“Ang sapa basta saba, mabaw”

“Ang sapa basta hilom, lawom.”

 

In the Bisaya expression, the former is the notion we sought to say for ‘nailed promises’ of a politician, to quote those infamous ‘keyboard warriors’ we irk in social media, or to those ‘all talk and no bite’ foe we often encounter in life.

 

While the latter tells the other side of the coin; a man of few words to say the least, or maybe that one quiet friend in your circle — who knows who? Perhaps, this metaphor also reflects our present circumstances, resonating in the near-at-hand we often confront within ourselves. In line is a forewarning of complexities beyond what we think of

 

Like sapa or ‘river’, family dysfunction manifests in both visible and concealed ways; some are messed up that everyone can see the rippling current across the surface, while others are better at hiding it, and unless you’re in the same stream, there’s still riptides that you can’t see.

 

Sadly, it goes on from one generation to another: grappling with toxic parents and ‘enabler’ relatives while enforcing their demarcated idea of success in what nots that gratify our value to them. They throw rock-hard expectations but it will ruffle their feathers when you begin to rebel from them. Since then, we have been the children who are forced to create our own wealth as we have nowhere to inherit it. Or we have been scions for their deferred dreams. 

 

Yet from time to time, people with these parental figures; they grow to the idea that love and manipulation are coexisting, and that love is the need to understand and solely accept this even if it is inflicting our pain and misery. It is as if we are chained into thinking that we are under obligation to fill up potholes of their life by working to satisfy their expectations without even asking ourselves– was their pursuit really aligned with my genuine desires?
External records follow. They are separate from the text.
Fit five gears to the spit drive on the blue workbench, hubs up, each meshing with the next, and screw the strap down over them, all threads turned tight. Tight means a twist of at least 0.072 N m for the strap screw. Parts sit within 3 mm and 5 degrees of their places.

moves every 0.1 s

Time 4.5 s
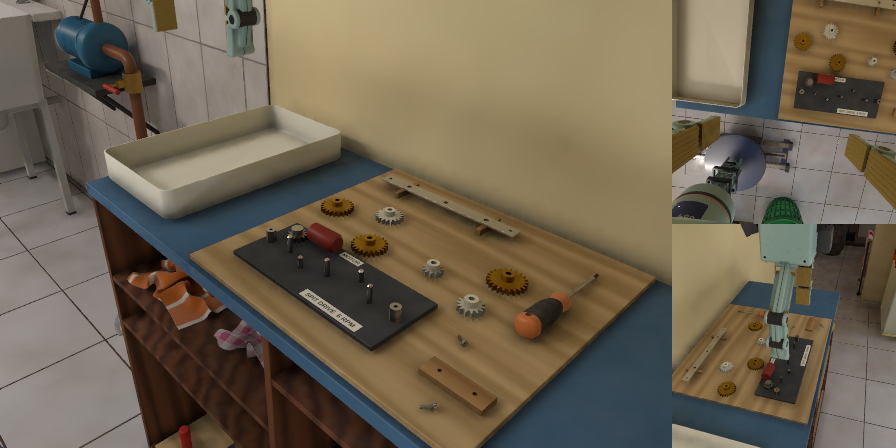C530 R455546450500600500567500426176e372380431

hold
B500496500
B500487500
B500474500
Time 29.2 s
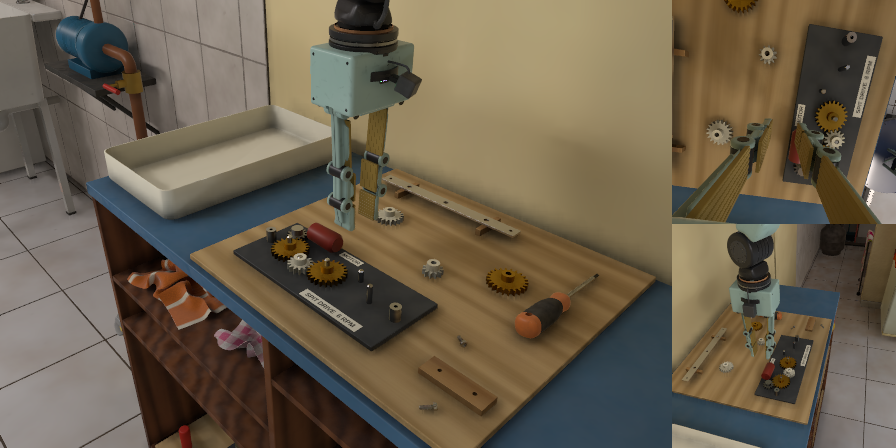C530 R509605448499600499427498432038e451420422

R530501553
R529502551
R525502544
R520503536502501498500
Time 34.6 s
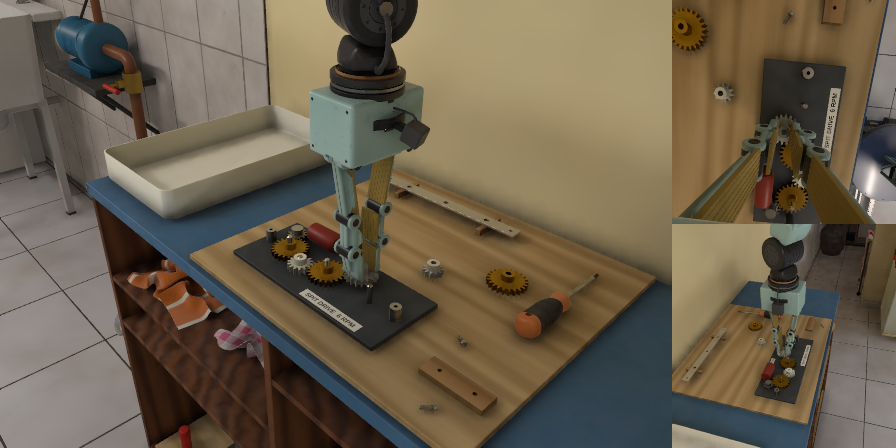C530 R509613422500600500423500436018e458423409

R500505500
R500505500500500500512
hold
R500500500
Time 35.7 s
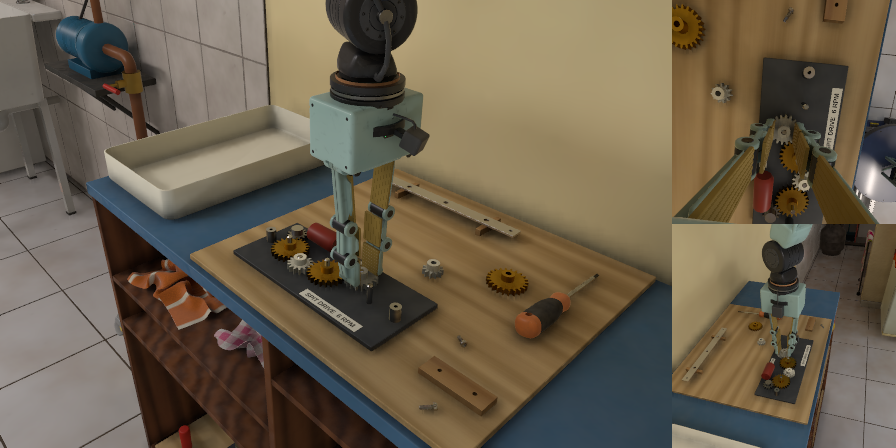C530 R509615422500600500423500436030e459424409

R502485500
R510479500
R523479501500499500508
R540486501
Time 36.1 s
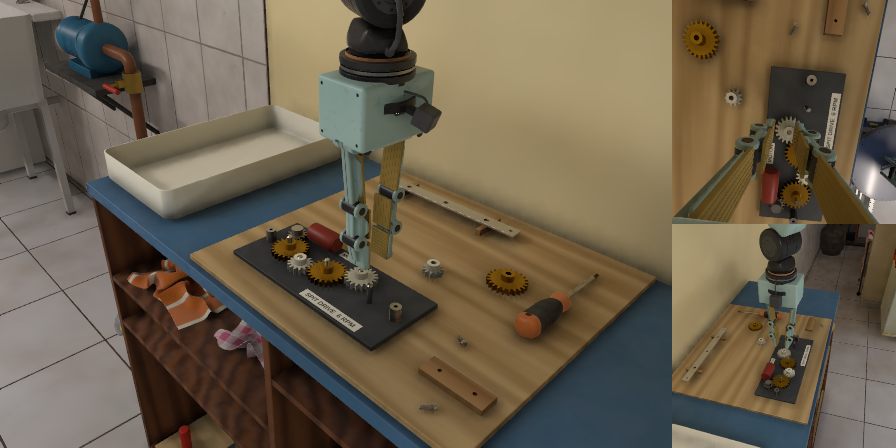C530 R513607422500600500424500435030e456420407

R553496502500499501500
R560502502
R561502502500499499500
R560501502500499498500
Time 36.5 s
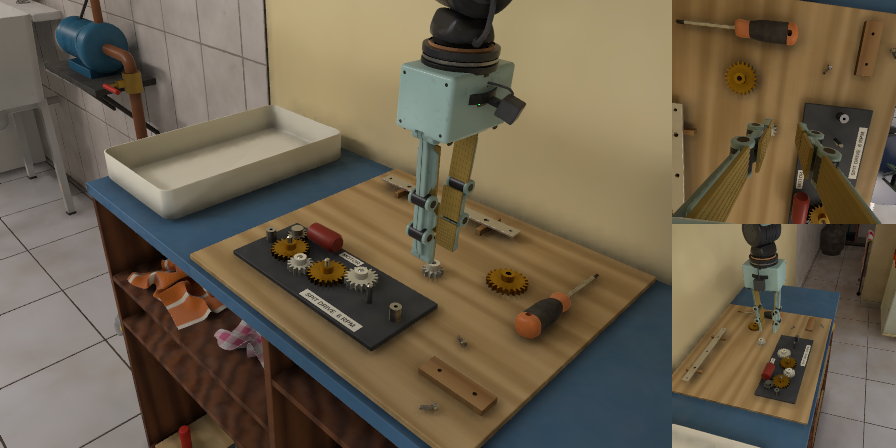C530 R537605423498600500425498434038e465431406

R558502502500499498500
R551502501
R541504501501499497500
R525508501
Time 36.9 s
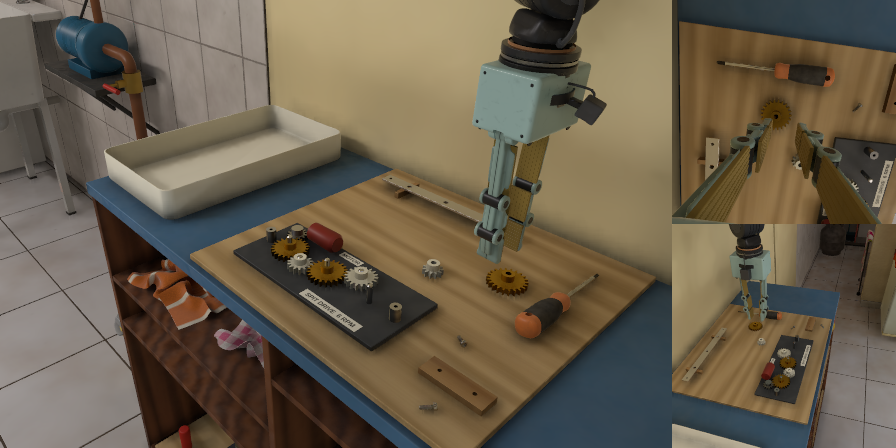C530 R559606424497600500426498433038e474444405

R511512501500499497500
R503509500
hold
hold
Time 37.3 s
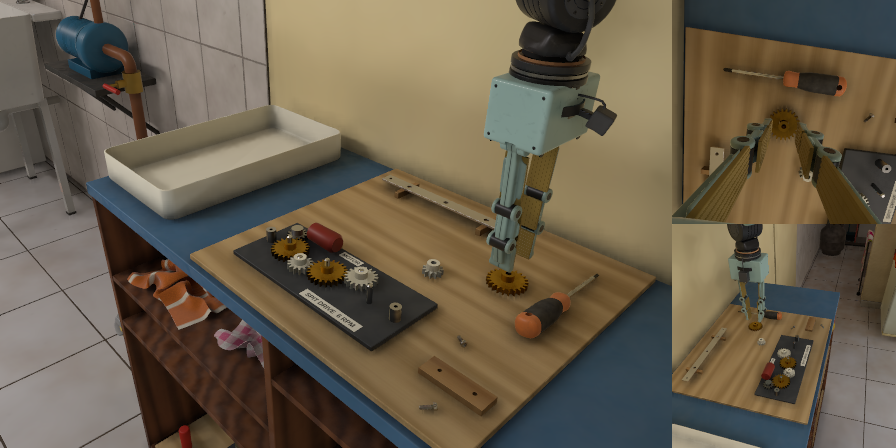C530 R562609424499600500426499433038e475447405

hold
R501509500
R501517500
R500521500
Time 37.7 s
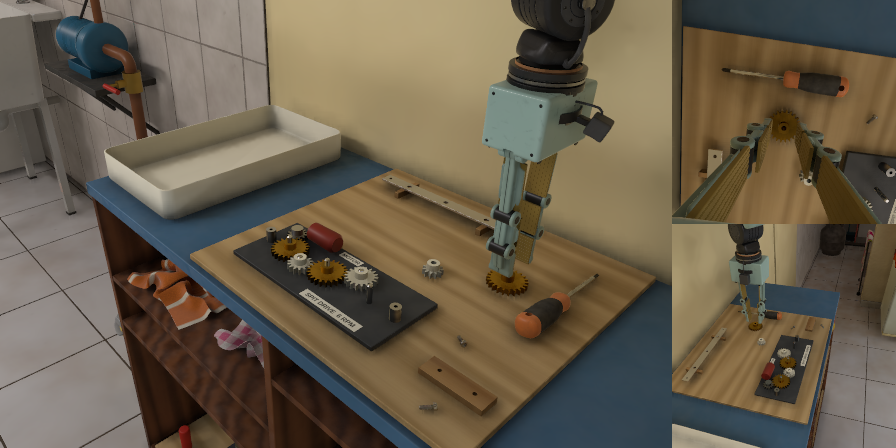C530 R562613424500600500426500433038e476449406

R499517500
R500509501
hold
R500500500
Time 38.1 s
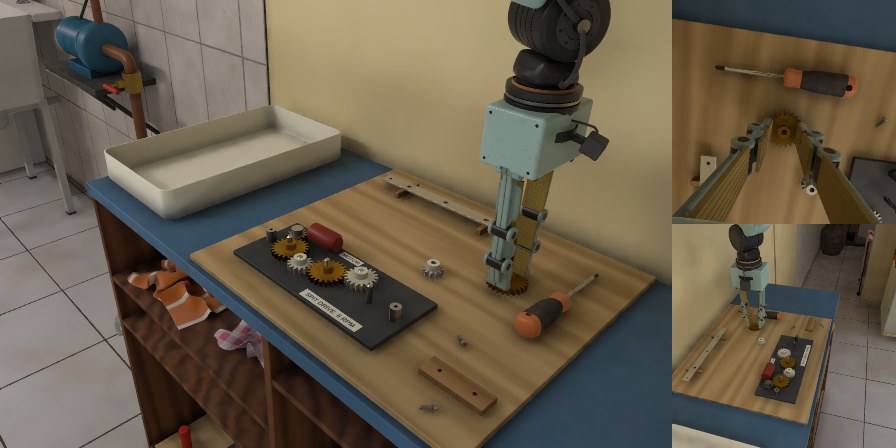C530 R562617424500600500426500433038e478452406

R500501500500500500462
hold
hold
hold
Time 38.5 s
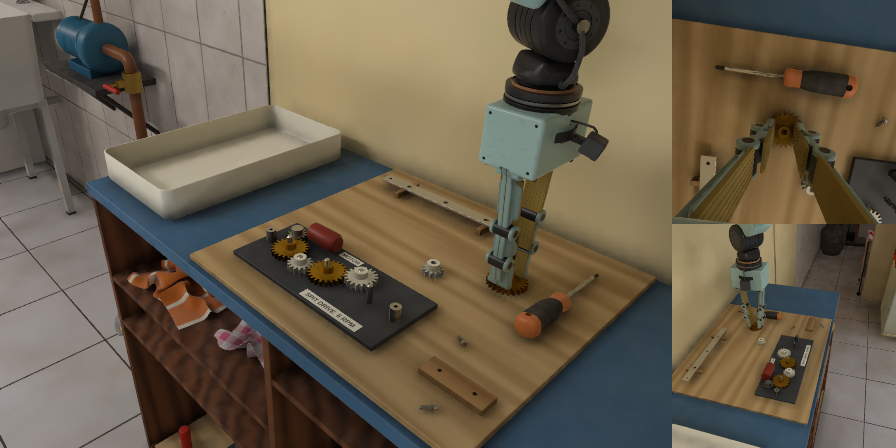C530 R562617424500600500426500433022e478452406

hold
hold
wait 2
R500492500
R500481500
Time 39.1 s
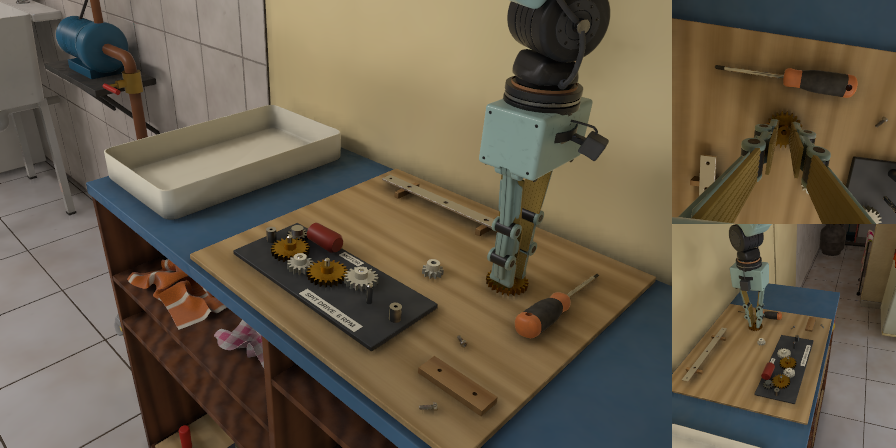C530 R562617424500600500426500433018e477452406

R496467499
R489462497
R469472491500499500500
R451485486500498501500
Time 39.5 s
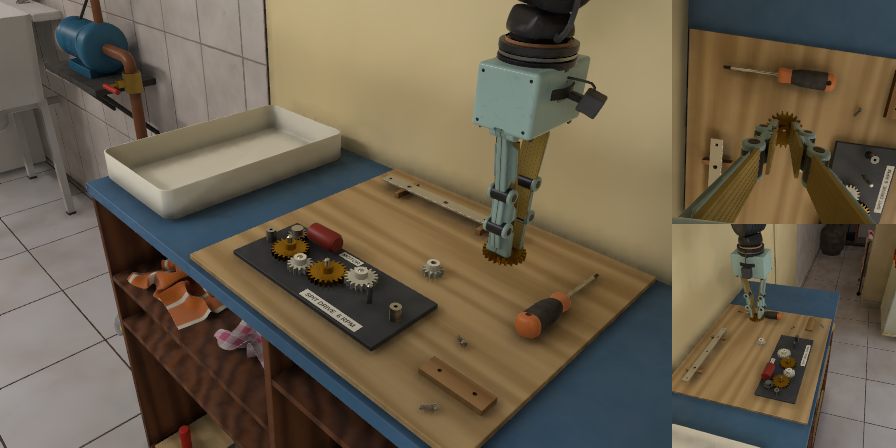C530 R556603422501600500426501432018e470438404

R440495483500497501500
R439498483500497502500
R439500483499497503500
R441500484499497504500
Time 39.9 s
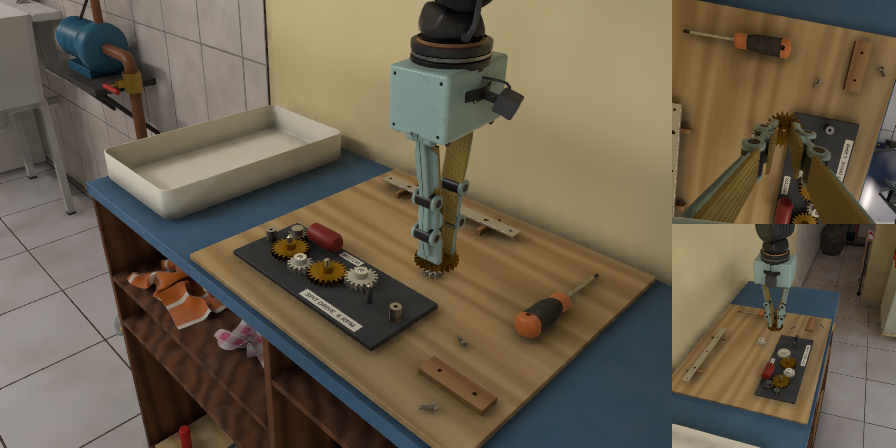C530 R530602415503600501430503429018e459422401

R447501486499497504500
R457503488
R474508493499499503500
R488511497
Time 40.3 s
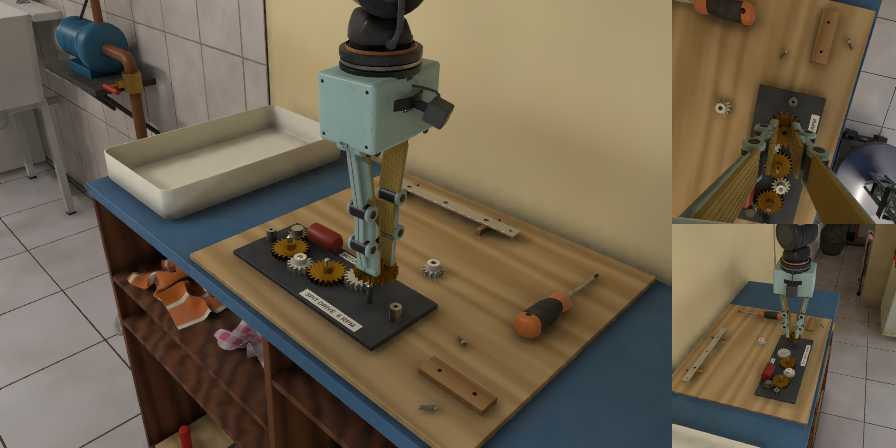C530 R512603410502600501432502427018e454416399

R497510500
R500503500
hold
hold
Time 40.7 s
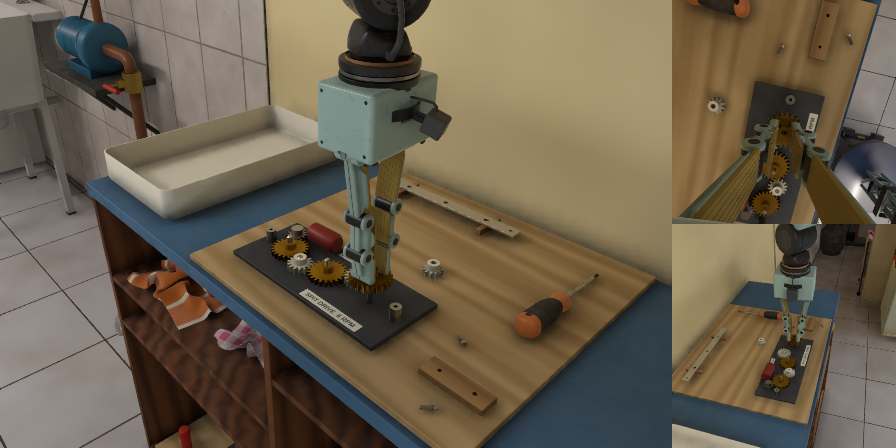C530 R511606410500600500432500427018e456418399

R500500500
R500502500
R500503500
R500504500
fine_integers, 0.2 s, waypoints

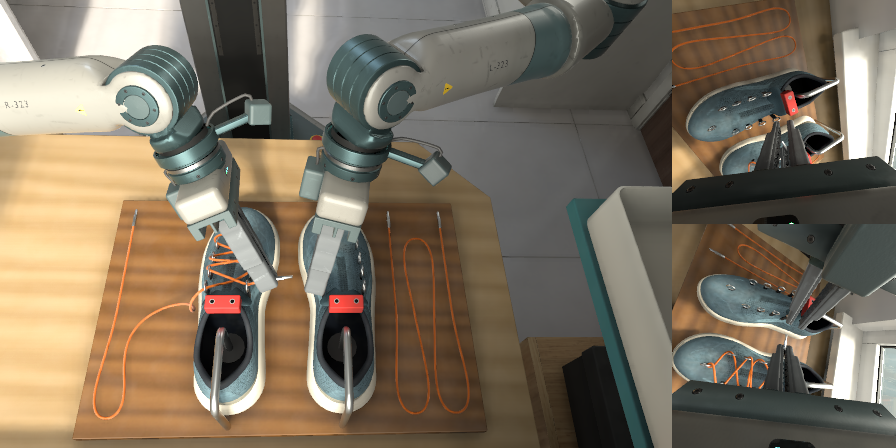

Whose life am I really living? And oftentimes, this generational ill causes post-traumatic response, and some are sadly– left unhealed. 

 

But, one thing I learned from our generation, we may be branded as “balat sibuyas”, “entitled”, and “OA”; we learned to recognize and acknowledge trauma, and we are slowly healing ourselves through our own ways. 

 

I have so much hope that we will gradually teach ourselves to be braver so when in difficult conversations, we can learn not to suppress our emotions and realize what harm might their actions bring—even if they are your family. And, one day, we will fully understand that even if they are family, their abusive patterns should not be excused. For a long time, the “family” card has been bruisedly used to get away with anything, but I hope that in this generation this card finally declines. 

 

Be healed so that it won’t even matter if they will or they will not seek your forgiveness—maybe that’s the best kind of potion we can spill for us, and for the coming generations. This chain of generational trauma ends with us. To unsubscribe from their notions. To set free. For you. You owe it to yourself.

 

Needless to say, may we embrace lessons and gradually learn self-love, offering a potion for personal growth even in our life’s complexities. I too, had so longed for these people and for the times when their child wouldn’t carry such heavy baggage from the places they’ll consider as ‘home’.